When Redhat appeared IBM took an interest… And suddenly we were propelled into “Linux: Phase 2″… We had properly backed distros with actual support. IBM, and later Canonical, put a lot of work into making the windowing system feel better, the configuration madness feel more controlled, and now hardware vendors started to take a little more notice and created actual drivers for the system. Mostly, the drivers were because Linux was being used a server, sharing things like modems and printers, so it was beneficial to do it for office environments. But the advent of the “SOHO” meant that anyone could have, say, an HP Laserjet on their desk.. and thanks to IBM and HP, they could now use their printer on Linux..
But even in the late 1990s, Linux was still a bit of a config hell. Recompiling kernels, failing dependencies, and cryptic error messages just turned people away in droves. But, so long as you stayed on the straight and narrow, email, web browsing, etc, Linux was pretty solid… I’d say by the late 1990s, Linux had entered its “Windows 95” phase. It was good, and was gaining traction, but was still very wobbly and prone to hard crashes and weird driver problems.
In my humble opinion, progress on Linux felt like it stalled from about 2000 to 2010. It was a period of consolidation. While it had made amazing progress, it seemed to disappear into being a “server OS”, andd the desktop side kind of went quiet. Other than “beardy-weirdies” like me who used it from time to time, it seemed that it had completely fallen out of favour with the general public.
While the number of distros exploded, the majority were seemingly just based on the same four or five base distros: Arch, Debian, Red Hat. Some offered more bleeding edge releases (with all the wobbliness that that entailed), while some were more stable. Plugging away in the background, Redhat, Debian, and the other main distros, just kept the candle burning, gradually and slowly improving while all these other little community-made distros based on their cores rose and fell.
If, like me, you were a debian user, the 2000s felt very solid.
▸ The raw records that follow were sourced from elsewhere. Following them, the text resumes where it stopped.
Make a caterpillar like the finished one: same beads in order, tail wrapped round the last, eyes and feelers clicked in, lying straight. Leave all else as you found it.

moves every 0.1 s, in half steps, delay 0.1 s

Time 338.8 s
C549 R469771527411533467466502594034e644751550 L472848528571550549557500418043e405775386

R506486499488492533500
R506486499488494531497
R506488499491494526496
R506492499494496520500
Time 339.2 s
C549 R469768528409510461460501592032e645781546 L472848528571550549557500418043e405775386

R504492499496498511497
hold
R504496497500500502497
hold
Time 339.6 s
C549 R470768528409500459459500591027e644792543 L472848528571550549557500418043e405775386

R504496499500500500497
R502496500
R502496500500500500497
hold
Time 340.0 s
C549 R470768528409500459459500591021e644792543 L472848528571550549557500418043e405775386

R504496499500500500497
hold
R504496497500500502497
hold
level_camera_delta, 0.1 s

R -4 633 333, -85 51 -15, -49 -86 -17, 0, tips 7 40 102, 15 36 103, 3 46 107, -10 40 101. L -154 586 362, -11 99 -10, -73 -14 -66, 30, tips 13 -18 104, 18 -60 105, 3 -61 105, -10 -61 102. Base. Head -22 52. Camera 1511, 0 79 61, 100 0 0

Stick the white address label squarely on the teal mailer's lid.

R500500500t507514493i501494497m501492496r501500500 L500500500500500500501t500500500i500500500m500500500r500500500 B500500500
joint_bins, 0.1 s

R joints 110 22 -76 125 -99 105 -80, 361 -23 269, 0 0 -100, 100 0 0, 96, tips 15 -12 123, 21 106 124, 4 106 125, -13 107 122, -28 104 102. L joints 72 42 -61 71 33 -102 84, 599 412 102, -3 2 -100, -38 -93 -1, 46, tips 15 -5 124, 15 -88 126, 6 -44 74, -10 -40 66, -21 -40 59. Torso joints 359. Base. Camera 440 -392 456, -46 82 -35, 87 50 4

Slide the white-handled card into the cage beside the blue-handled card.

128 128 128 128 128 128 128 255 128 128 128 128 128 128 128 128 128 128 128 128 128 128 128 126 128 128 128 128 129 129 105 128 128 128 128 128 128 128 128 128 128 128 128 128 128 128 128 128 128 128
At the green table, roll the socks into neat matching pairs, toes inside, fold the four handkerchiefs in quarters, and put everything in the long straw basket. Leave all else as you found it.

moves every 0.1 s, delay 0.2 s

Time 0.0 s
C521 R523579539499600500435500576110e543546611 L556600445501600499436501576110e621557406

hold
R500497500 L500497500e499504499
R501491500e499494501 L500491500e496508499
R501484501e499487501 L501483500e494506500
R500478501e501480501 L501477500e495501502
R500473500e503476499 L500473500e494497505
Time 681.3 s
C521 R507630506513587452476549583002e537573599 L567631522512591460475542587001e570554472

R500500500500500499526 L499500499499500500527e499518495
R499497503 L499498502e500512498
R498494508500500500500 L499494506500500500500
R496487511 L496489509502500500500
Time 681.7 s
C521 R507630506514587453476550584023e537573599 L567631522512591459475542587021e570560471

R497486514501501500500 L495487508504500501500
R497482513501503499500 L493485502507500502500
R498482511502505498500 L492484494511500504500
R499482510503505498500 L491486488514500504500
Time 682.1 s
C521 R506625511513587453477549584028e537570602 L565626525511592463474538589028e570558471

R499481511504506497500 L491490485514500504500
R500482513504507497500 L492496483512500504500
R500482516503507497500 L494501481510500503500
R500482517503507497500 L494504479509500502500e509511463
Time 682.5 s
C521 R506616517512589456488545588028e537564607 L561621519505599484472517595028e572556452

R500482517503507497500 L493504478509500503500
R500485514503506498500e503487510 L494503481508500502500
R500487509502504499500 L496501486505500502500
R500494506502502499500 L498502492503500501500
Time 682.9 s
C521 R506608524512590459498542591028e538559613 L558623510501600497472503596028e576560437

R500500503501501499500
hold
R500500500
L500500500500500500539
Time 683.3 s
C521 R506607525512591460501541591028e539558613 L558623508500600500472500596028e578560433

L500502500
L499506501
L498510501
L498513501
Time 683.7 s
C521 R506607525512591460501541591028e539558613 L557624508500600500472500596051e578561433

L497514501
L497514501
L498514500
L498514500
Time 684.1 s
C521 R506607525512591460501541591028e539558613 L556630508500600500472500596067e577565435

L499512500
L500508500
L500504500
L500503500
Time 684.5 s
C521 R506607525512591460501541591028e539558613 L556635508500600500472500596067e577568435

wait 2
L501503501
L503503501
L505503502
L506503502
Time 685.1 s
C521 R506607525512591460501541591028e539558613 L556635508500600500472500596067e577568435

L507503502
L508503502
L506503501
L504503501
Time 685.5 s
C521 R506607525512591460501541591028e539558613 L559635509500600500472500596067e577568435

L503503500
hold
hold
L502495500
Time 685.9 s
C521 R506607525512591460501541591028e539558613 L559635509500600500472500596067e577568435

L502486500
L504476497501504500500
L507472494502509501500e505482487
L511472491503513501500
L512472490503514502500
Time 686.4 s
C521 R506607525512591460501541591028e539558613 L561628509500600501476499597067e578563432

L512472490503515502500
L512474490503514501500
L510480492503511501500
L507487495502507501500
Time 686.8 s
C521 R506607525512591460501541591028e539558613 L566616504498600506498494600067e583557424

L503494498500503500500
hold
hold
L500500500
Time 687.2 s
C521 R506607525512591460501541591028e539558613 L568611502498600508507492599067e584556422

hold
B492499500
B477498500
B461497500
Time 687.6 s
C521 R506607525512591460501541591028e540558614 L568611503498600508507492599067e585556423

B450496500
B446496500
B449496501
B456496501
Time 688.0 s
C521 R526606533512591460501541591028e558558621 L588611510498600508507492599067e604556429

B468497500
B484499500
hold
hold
Debian just kept getting better and better. Support was growing for more devices, it was available for more things, and each release just felt more solid. I tried to ignore all the “upstart distros”.. They claimed too much in my opinion.
There didn’t feel like there were any major breakthroughs until Ubuntu became popular towards the end of the 2000s…. Ubuntu really did feel like the “Windows 98” era had begun. The UI was clunky and slow, but felt solid. It was clearly no contender for the “best UI” award, but it worked, and Canonical did some good work in standardising things. As a debian user I tried Ubuntu a few times, but bounced off the lack of software support and the godawful GNOME UI.
Since Canonical showed us that a Linux desktop wasn’t just possible, it was here already, it’s felt like we’ve been revving our engines, waiting for the take-off ever since. It just doesn’t feel like we’ve emerged from the history of needing to edit config files, of having to side-load random patches to fix little issues.. it’s getting less and less necessary, for sure, but we’re still not free of the command line.
It’s a shame because, unlike Windows 98 whose multitasking was janky and compartmentalisation woeful, we have a proper 64-bit pre-emptive multitasking core that’s secure and corporate-grade. We need to make that final break from the command line and having to hand-edit the config files in /etc to make changes to things. People are still scared to shift to Linux because they see people needing to work with the command line to fix issues, or search blogs. It’s just not quite idiot-proof.
Windows took the approach of moving all the config crap into the Registry and providing users with “regedit”. It was a halfway house, but I feel that’s what Linux needs to cut out a major percentage of the command-line wrangling that people may still need to do. Couple that with a proper Service management UI rather than “systemctl start…” on the command line, and I feel we’ll have emerged fully into the Windows 2000 era. Until then, for me, this feels like we’re stuck in the command-line Windows 98 era… Everything works… until it doesn’t!